Hotels have faced growing competition from accommodation-sharing technology platforms, like Airbnb, as well as more established alternatives, such as timeshares. Research by JLL suggests that such listings tend to be higher in cities that have high hotel occupancy rates. Cities are increasingly imposing restrictions on accommodation-sharing, but in cities where such platforms have already gained a foothold, there has not been a noticeable impact on hotel performance, according to JLL data. This suggests that hotels and shared accommodation may not necessarily compete for the same market. Technology has also brought about important gains. Online booking platforms such as Expedia and Hotels.com allow hoteliers to reach a wider pool of potential customers and boost occupancy by offering discounted rates.

Prospects

JLL forecasts that global hotel investment will remain steady in 2019 at $67.2bn.
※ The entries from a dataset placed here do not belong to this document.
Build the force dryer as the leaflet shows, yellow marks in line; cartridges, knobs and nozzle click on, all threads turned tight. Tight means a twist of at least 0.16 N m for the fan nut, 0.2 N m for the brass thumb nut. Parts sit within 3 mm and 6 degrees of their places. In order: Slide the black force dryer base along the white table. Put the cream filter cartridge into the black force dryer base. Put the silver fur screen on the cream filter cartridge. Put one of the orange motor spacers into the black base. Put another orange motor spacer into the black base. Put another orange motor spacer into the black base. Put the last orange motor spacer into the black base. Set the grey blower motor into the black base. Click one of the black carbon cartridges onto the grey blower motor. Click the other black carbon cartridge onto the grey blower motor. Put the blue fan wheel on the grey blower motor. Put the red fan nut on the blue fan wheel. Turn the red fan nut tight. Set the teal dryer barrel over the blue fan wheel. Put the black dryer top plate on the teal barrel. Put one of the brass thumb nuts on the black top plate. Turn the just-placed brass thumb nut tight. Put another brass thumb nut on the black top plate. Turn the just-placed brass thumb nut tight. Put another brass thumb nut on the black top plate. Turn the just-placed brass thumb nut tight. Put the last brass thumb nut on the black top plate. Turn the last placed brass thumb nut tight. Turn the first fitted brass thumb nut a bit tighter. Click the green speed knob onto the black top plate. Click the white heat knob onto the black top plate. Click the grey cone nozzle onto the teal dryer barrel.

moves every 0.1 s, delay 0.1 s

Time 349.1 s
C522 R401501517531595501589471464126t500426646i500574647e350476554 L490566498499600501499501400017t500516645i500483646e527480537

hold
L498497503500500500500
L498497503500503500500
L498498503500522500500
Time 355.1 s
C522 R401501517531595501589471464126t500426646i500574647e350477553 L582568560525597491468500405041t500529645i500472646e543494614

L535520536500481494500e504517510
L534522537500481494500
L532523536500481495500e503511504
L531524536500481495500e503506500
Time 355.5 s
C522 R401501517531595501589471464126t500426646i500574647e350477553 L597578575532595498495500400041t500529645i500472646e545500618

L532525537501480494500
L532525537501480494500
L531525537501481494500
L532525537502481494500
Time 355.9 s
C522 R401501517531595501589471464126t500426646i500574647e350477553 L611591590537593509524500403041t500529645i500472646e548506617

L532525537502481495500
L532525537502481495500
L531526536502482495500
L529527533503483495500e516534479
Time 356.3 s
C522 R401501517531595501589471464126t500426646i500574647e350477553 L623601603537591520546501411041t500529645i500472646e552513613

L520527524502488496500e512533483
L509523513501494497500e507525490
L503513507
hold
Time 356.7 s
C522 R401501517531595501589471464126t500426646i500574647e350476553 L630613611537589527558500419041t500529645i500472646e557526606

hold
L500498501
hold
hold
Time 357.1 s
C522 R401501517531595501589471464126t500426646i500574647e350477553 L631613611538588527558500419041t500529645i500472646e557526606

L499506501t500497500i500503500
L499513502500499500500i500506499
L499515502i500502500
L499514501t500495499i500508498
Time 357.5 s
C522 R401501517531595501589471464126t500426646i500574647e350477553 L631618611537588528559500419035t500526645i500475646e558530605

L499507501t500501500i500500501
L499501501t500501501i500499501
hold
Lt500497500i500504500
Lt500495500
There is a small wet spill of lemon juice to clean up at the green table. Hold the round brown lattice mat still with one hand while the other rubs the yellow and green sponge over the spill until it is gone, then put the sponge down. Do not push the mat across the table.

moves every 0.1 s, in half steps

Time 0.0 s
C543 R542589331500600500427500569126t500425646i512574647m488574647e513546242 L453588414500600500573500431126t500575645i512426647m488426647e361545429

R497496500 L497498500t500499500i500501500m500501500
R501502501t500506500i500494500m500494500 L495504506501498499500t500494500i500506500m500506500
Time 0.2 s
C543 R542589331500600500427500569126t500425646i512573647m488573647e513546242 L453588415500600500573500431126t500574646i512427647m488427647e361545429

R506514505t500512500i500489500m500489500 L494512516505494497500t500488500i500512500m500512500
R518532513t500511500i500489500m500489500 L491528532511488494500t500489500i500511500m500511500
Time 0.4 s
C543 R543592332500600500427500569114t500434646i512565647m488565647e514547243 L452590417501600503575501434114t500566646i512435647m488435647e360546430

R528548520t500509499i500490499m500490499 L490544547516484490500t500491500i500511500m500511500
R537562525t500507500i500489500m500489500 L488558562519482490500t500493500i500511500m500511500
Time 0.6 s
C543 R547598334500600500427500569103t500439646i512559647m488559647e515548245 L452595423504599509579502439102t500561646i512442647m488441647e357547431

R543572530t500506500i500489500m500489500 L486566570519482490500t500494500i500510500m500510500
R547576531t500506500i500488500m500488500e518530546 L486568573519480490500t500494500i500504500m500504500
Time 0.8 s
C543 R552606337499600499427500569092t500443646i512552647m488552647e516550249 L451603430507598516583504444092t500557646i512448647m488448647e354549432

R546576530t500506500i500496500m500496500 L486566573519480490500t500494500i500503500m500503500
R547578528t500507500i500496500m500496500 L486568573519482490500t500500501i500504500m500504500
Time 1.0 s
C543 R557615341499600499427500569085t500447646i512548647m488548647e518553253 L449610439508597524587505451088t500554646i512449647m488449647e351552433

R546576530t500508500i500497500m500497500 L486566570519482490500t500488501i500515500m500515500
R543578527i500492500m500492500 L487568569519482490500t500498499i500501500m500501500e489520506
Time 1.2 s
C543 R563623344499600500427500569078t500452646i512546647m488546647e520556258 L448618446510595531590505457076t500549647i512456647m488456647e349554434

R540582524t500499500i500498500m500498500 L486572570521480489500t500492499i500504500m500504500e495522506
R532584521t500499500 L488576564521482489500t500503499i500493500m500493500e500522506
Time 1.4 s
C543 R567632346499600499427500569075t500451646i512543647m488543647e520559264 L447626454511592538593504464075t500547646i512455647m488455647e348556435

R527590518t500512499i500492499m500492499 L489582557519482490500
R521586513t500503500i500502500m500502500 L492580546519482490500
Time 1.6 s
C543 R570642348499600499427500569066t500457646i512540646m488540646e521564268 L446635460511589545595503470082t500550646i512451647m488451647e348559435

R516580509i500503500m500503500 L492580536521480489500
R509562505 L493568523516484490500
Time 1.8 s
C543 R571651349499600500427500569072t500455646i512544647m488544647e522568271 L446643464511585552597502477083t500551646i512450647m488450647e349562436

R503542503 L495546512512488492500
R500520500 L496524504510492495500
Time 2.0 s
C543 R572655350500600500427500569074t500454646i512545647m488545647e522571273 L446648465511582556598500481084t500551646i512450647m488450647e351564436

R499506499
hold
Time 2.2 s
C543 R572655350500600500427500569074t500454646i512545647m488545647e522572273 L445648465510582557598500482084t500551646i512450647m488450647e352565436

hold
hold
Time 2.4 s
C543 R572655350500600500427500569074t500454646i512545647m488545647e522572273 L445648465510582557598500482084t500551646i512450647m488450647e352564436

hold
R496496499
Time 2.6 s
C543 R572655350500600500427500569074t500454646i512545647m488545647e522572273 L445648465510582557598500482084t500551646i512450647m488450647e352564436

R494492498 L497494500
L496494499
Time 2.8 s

With the global economy facing headwinds in 2019-20, there could be knock-on effects on business travel and disposable income, feeding through to weaker performance in the hospitality sector. This may cloud the hotel investment picture over the medium term, particularly in markets that have already become saturated. Global trade disputes, higher interest rates and a slowdown in the pivotal Chinese economy are three factors that could curtail transaction volumes in the future.

Reasons for optimism remain, however. The UN World Tourism Organisation forecasts the number of international tourist arrivals will reach 1.8bn by 2030, which would constitute an average growth rate of 3.3% per year between 2010 and 2030. Rising income levels in emerging and developing economies, coupled with further expansion of the global middle class, is likely to underpin longer-term demand for hotel rooms globally, notwithstanding any near-term cyclical headwinds.